The weekend of Nov. 30, the Muhlenberg Theatre Association (MTA) put on their semesterly Studios Festival. Every single element of the festival was made possible by the work of students. The directing, designing, acting, stage managing, etc. were completely student-driven. One of the plays this semester was even student-written.

Let’s start there: “Nowhere Left to Go,” written by Katie Harris ‘24 and directed by Shira Holtz ‘24, told the story of six strangers who all mysteriously end up trapped in a cave. Over the course of the play, their pasts begin to slowly unravel as they try to find a way out. The play made excellent use of the lighting (or lack thereof), mimicking the characters’ sense of directionlessness. It was often just as engaging to watch the characters in the dark as it was to watch the ones who were lit.

The other straight play, albeit with some dancing, was an adaptation of Shakespeare’s “Twelfth Night (Or What You Will).” Conceived in collaboration with the director Becca Millevoi ‘24 and the cast, this adaptation was a queer retelling of the play, intermingling Shakespeare’s iambic pentameter and modern speech.

Alex Piteris ‘27 really enjoyed the production. “I liked how accessible the adapted script was to audience members who are not familiar with Shakespearean text. Sometimes people become frustrated with trying to follow the plot of his plays and the narration of the hilarious players helped lessen that confusion… I’m glad it was performed. There is a lot of value in inviting Shakespearean texts into a modern context. The queer element was very well incorporated into the show and really explored those lines of Shakespeare’s text that made us all raise an eyebrow. Historians might say they were best friends, but we can beg to differ.” 

Piteris was also impressed with other production elements, going on to say, “I really enjoyed the execution of the shipwreck in the beginning. The lights and movement gave a sense of urgency that transferred to the audience. It really set the tone of the production and had me at the edge of my seat for what came next.”
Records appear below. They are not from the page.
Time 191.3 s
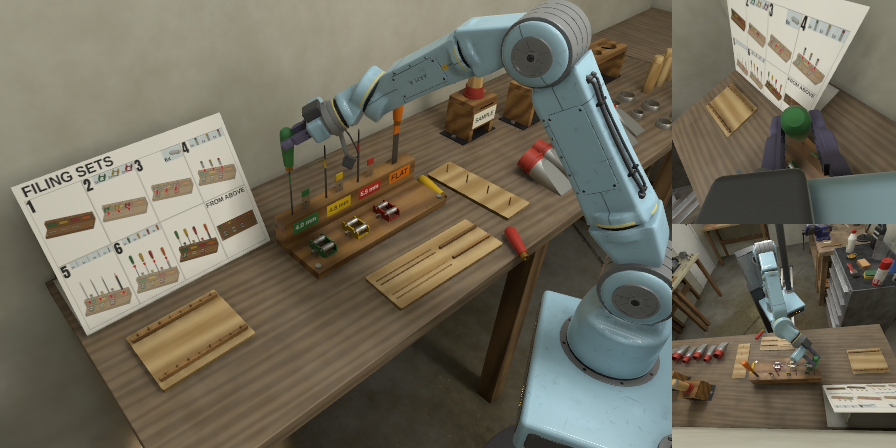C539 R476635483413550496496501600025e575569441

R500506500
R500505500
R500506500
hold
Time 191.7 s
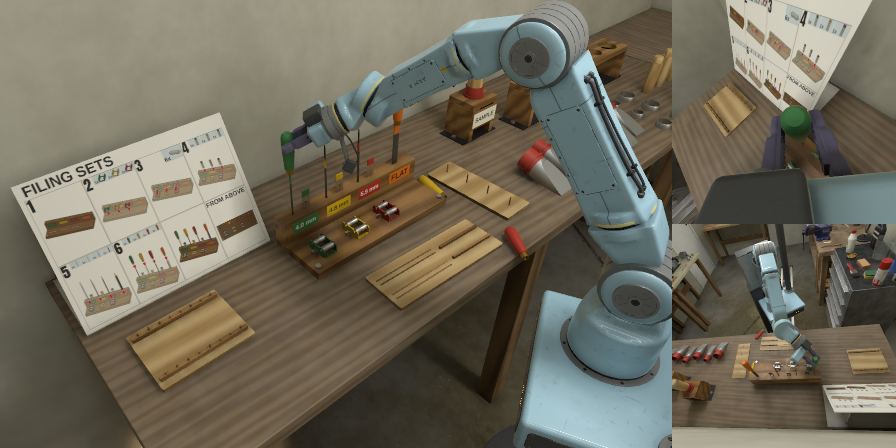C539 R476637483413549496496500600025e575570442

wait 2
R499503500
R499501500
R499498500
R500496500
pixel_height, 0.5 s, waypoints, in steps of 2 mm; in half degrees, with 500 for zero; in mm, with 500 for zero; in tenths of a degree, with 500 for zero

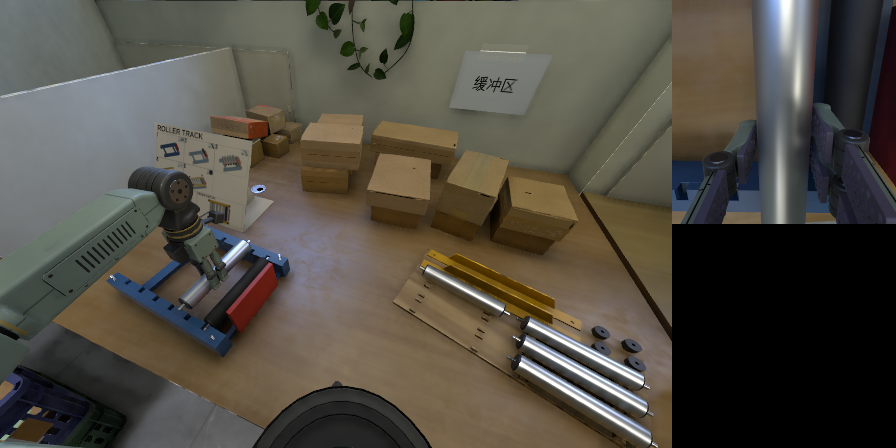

The other two shows in the festival were musicals. The first one was “Fun Home,” directed by Bri Ramberg ‘24 and music directed by Bethany Qian ‘25 and Sonny Berenson ‘26. The show is an adaptation of Alison Bechdel’s graphic memoir of the same name. It tells the story of Alison at three stages of her life: as a child, a college student and a middle-aged adult looking back on her journey. It was the longest and definitely most emotional show in the festival; I know myself and others were brought to tears watching Alison discover her identity as a lesbian in a fraught household.

Katy Olson ‘27, who played Small Alison, said, “I think for me, being involved in ‘Fun Home’ was a really great way to get to know some of the theater community on campus and to meet other people with similar interests. I also met people who worked in all aspects of theater and that was really neat getting to see how the lighting works, how the set works. And also, the intimacy coordinator! I’ve never been in a show that had that before, so that was a really unique part of this process.” 

Finally, there was “35mm,” directed by Tommy Kelly ‘24 and music directed by Jay Walker ‘25. The show was completely sung-through and consisted of a series of vignettes based on 16 photos taken by the composer’s husband on 35mm film. Walker was very glad to have been a part of the Studios Festival. They told me, “From what I saw, everyone was just so talented. Every single facet of the creative process was awesome. I could not be more thankful to my creative team for giving me the chance to work on a production as big as ‘35mm.’ I hope everyone walks away from Studios feeling so proud of themselves because this was some of the best theatre I’ve seen come out of this school.”